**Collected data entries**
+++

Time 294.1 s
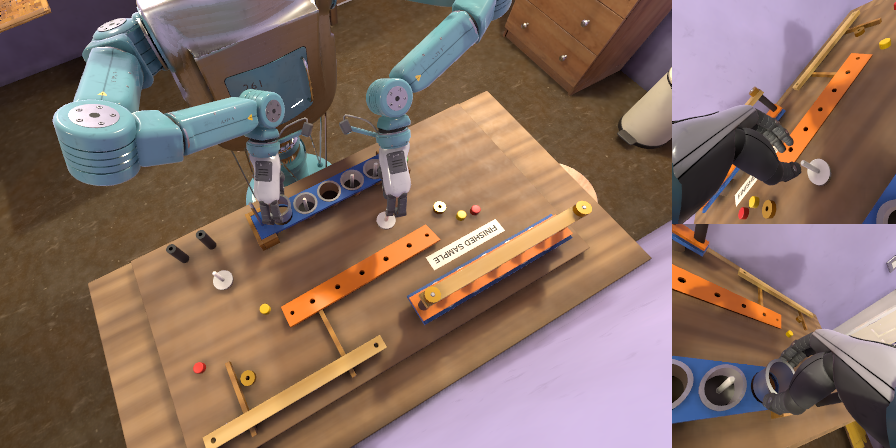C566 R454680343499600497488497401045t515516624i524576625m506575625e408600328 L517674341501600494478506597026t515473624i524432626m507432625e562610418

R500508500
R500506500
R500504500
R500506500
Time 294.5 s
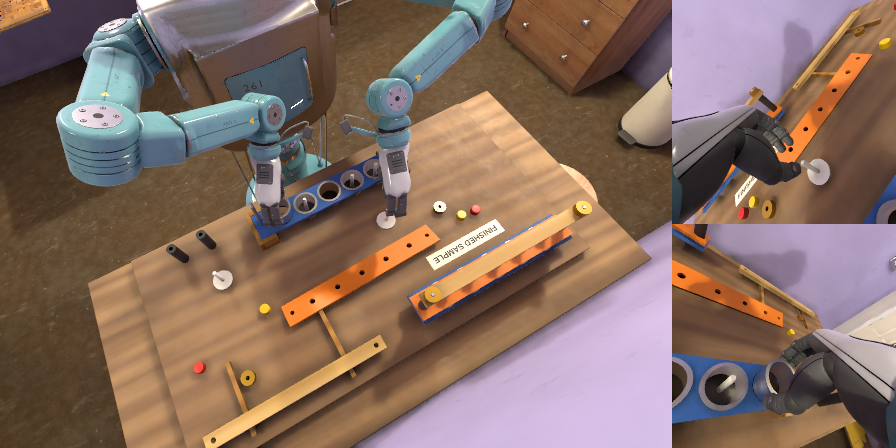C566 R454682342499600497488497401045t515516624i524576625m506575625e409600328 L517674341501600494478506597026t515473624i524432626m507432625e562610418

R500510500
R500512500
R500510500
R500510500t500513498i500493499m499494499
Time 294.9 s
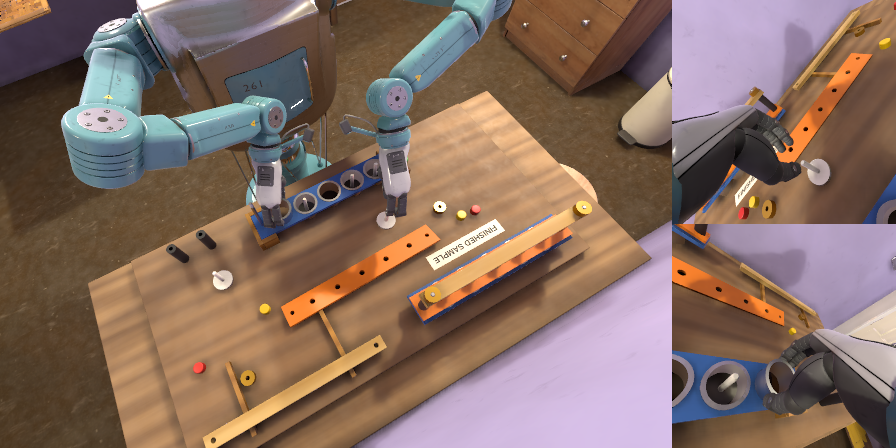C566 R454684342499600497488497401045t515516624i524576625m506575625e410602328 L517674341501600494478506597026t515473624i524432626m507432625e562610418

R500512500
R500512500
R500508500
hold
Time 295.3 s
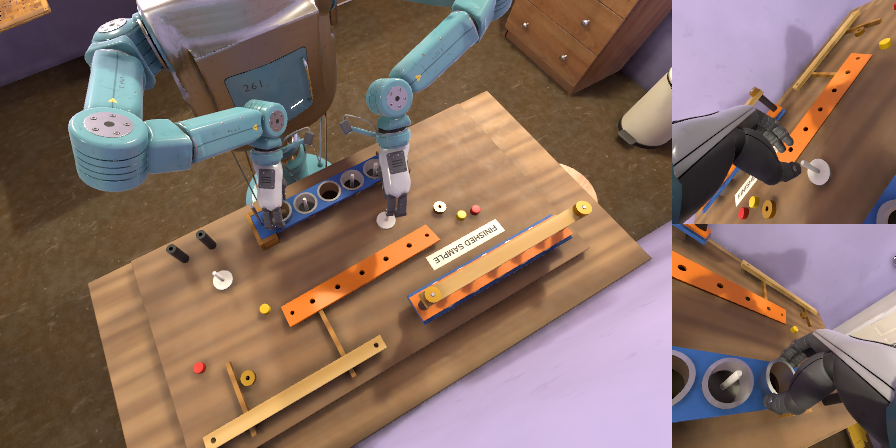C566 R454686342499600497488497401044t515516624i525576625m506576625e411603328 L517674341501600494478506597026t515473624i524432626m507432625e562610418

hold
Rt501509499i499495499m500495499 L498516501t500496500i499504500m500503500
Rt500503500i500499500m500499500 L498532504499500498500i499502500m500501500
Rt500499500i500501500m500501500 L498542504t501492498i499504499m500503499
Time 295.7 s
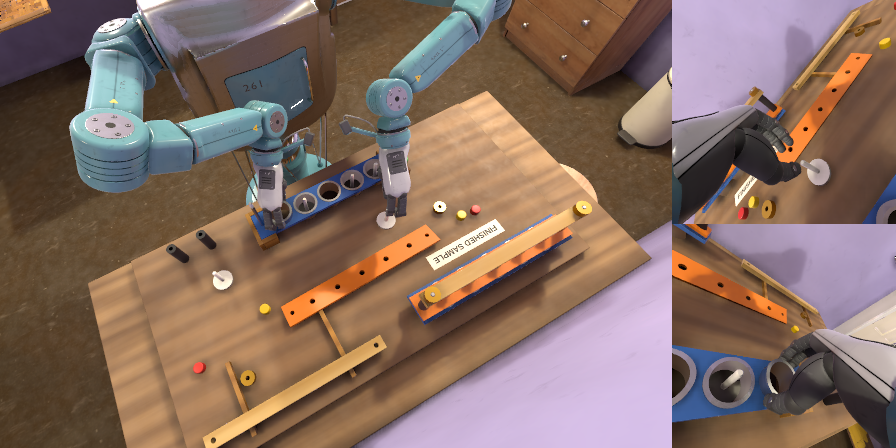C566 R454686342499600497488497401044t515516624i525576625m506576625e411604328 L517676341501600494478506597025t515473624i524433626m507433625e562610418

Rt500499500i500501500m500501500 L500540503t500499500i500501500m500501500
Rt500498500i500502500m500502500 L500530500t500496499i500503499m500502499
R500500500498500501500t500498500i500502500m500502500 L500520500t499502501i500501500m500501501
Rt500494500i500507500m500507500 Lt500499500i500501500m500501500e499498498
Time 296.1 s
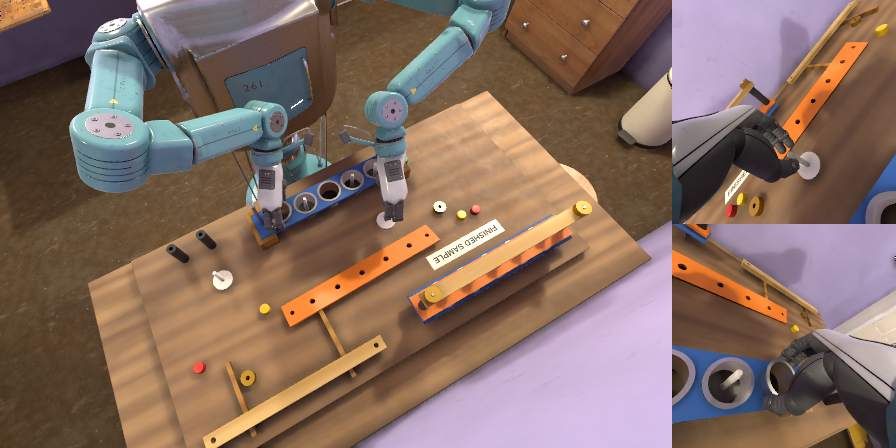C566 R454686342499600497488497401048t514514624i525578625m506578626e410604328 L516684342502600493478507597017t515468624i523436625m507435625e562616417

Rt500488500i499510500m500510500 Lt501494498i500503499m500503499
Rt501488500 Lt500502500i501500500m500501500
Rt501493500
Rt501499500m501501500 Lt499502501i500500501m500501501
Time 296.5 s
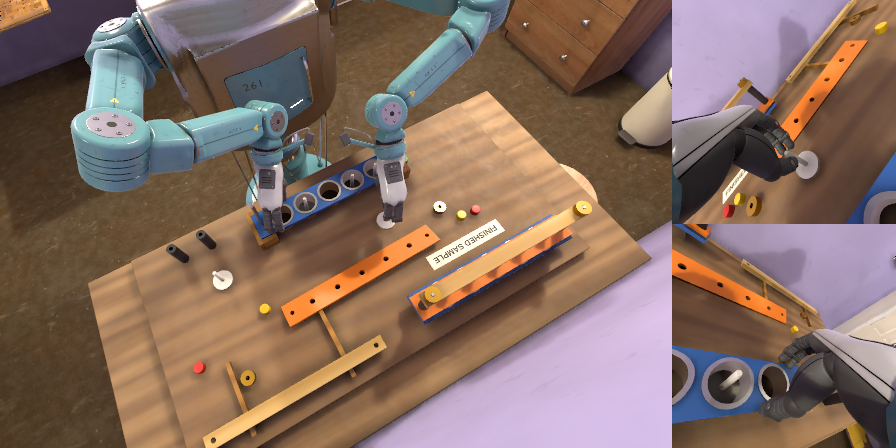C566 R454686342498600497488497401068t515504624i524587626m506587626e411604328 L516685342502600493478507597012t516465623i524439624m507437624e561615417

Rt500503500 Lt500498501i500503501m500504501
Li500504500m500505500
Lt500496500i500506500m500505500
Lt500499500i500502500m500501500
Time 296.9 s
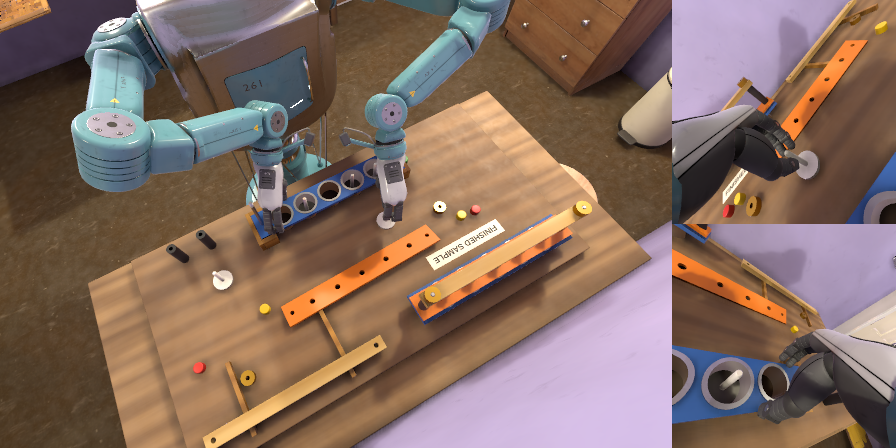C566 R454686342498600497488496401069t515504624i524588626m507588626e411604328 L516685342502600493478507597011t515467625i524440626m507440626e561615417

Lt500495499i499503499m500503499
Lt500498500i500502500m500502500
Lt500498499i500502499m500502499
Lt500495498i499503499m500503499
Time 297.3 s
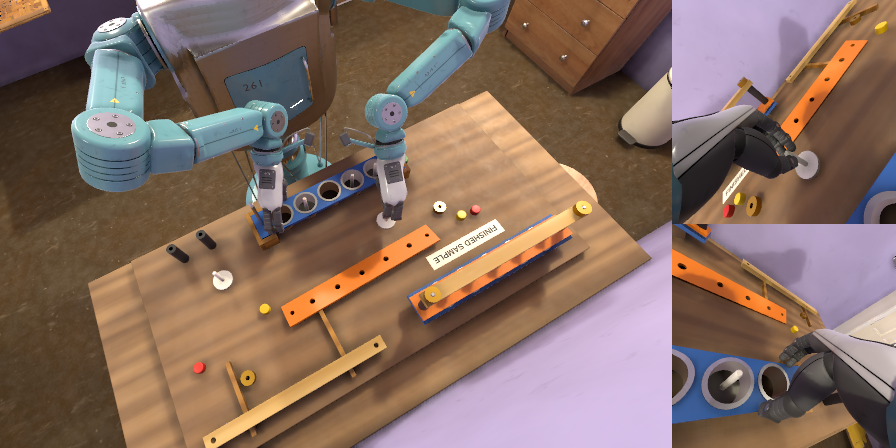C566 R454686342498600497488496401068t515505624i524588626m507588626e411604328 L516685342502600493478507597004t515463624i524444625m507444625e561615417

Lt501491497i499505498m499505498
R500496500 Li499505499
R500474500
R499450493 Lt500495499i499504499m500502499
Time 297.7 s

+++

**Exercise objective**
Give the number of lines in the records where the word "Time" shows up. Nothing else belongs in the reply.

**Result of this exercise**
10